Combining Two Spark Streams On Key

I have two kafka streams that contain results for two parallel operations, I need a way to combine both streams so I can process the results in a single spark transform. Is this possible? (illustration below)
Stream 1 {id:1,result1:True}
Stream 2 {id:1,result2:False}
JOIN(Stream 1, Stream 2, On "id") -> Output Stream {id:1,result1:True,result2:False}
Current code that isn't working:
kvs1 = KafkaUtils.createStream(sparkstreamingcontext, ZOOKEEPER, NAME+"_stream", {"test_join_1": 1})
kvs2 = KafkaUtils.createStream(sparkstreamingcontext, ZOOKEEPER, NAME+"_stream", {"test_join_2": 1})

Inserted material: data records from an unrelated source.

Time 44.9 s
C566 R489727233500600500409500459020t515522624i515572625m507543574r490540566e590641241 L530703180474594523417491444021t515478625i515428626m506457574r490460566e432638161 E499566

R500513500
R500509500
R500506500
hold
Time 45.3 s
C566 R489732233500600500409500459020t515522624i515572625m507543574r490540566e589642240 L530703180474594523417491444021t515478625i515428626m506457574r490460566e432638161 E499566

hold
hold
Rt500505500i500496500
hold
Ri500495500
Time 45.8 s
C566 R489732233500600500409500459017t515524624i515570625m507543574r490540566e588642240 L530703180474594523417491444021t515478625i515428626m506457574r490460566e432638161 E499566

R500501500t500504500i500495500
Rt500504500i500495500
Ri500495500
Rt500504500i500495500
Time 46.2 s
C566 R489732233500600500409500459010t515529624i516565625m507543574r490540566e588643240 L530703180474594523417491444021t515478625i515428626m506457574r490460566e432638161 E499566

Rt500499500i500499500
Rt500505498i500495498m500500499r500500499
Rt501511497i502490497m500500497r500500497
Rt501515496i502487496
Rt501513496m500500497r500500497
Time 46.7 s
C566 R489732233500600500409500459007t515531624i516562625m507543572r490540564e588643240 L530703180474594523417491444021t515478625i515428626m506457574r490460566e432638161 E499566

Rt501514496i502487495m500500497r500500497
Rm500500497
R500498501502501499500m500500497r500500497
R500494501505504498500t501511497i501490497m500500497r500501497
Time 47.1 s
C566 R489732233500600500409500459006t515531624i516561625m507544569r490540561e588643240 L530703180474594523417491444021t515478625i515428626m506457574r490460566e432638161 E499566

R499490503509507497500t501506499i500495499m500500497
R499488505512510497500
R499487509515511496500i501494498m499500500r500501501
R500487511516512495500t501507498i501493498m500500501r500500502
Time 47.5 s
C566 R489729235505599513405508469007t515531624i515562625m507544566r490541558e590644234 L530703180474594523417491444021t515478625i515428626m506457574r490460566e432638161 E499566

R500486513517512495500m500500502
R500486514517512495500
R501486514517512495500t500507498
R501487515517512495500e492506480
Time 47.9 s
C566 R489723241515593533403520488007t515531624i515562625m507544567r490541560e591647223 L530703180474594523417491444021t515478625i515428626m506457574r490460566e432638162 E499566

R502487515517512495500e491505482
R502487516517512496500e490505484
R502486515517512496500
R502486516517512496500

messages_RDDstream1 = kvs1.map(lambda x: x[1])
messages_RDDstream2 = kvs2.map(lambda x: x[1])
messages_RDDstream_Final = messages_RDDstream1.join(messages_RDDstream2)
When I pass two sample jsons to each Kafka queue with the same ID field, nothing is returned in my final RDD stream. I imaging I am missing the stage of converting my Kafka JSON string message into a Tuple?

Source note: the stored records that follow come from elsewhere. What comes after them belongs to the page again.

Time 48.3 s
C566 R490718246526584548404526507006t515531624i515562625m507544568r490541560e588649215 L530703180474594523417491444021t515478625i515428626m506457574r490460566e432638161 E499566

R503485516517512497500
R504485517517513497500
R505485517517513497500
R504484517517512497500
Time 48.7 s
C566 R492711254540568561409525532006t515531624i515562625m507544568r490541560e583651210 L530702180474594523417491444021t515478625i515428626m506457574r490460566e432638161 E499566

I have also tried the following:
kvs1.map(lambda (key, value): json.loads(value))
and
kvs1.map(lambda x: json.loads(x))
To no avail
Cheers
Adam
A simple lookup on Spark's documentation would have given you the answer..
You can use the join operation.
join(otherStream, [numTasks]) :
When called on two DStreams of (K, V) and (K, W) pairs, return a new DStream of (K, (V, W)) pairs with all pairs of elements for each key.

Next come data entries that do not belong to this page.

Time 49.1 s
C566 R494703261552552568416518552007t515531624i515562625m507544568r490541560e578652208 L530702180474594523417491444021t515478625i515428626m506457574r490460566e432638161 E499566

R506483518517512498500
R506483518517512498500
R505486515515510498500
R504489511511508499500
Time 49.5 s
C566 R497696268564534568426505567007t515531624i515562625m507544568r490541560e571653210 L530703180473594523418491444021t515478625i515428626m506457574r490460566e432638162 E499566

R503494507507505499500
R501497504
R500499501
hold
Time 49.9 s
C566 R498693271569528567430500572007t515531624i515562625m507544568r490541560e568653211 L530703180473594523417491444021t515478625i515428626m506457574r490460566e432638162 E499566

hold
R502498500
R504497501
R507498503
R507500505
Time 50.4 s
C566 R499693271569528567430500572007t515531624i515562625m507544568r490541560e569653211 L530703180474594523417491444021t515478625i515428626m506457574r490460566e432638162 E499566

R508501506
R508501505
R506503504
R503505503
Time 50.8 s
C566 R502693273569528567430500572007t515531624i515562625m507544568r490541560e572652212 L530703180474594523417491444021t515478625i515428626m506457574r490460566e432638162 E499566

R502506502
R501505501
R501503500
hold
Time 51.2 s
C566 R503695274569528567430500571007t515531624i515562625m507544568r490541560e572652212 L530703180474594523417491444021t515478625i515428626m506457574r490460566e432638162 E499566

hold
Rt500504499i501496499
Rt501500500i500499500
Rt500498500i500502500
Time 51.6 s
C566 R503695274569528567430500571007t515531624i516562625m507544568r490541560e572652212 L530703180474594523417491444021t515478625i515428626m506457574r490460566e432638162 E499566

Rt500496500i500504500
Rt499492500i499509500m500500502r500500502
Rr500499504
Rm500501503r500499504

For example : val streamJoined = stream1.join(stream2)
What you need can be done using the join() method of key-value pair DStreams:
// Test data
val input1 = List((1, true), (2, false), (3, false), (4, true), (5, false))
val input2 = List((1, false), (2, false), (3, true), (4, true), (5, true))
val input1RDD = sc.parallelize(input1)
val input2RDD = sc.parallelize(input2)
import org.apache.spark.streaming.{Seconds, StreamingContext}
val streamingContext = new StreamingContext(sc, Seconds(3))
// Creates a DStream from the test data
import scala.collection.mutable
val input1DStream = streamingContext.queueStream[(Int, Boolean)](mutable.Queue(input1RDD))
val input2DStream = streamingContext.queueStream[(Int, Boolean)](mutable.Queue(input2RDD))
// Join the two streams together by merging them into a single dstream
val joinedDStream = input1DStream.join(input2DStream)
// Print the result
joinedDStream.print()
// Start the context, time out after one batch, and then stop it
streamingContext.start()
streamingContext.awaitTerminationOrTimeout(5000)
streamingContext.stop()
Results in:
-------------------------------------------
Time: 1468313607000 ms
-------------------------------------------
(4,(true,true))
(2,(false,false))
(1,(true,false))
(3,(false,true))
(5,(false,true))
I have joined two queueStream using Spark java. Please have a look at below code.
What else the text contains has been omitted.